ISO/DIS 9001:2015, Clause 0.5

Clause 0.5 of the Introduction section of the draft ISO 9001:2015 standard states that risk is the “effect of uncertainty on an expected result”, and that the concept of risk-based thinking has always been implicit in ISO 9001.

As background information, an “effect” is a deviation from the expected, and can be positive or negative. The term “uncertainty” is the state, even partial, of a deficiency of information related to the understanding or knowledge of an event, its consequence, or likelihood.

Risk is often expressed in terms of a combination of the consequences of an event, including changes in circumstances and the associated likelihood of occurrence.  The term “risk” is sometimes used when there is only the possibility of negative consequences.

The draft ISO 9001:2015 standard makes risk-based thinking more explicit and incorporates it into the requirements for the establishment, implementation, maintenance, and continual improvement of the quality management system.

Organizations can choose to develop a more extensive risk-based approach than is required, and the ISO 31000 standard is mentioned as providing guidelines on formal risk management which can be appropriate in certain organizational contexts.

All processes of a system do not represent the same level of risk in terms of the organization’s ability to meet its objectives. The consequences of process, product, service, or system nonconformities are not the same for all organizations.
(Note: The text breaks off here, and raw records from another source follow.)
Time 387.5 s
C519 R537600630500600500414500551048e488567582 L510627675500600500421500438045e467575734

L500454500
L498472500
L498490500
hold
For some organizations, the consequences of delivering nonconforming products and services can result in minor inconvenience to the customer; for others, the consequences can be far-reaching and even fatal.
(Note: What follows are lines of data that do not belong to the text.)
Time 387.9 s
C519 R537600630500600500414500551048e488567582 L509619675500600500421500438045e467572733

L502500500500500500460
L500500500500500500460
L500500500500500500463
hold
Using “risk-based thinking” means to consider risk when defining the rigor and degree of formality needed to plan and control the quality management system, as well as, its component processes and activities.

ISO 9001:2008 in its requirement clauses 4 through 8, does not mention the term “risk”, although it does refer to “preventive action”, which by identifying potential nonconformities is a type of risk analysis. However, the draft ISO 9001:2015 standard in its requirement clauses 4 through 10, mentions the term “risk” 14 times. The main requirements related to risk are stated in clause 6.1 of the draft standard.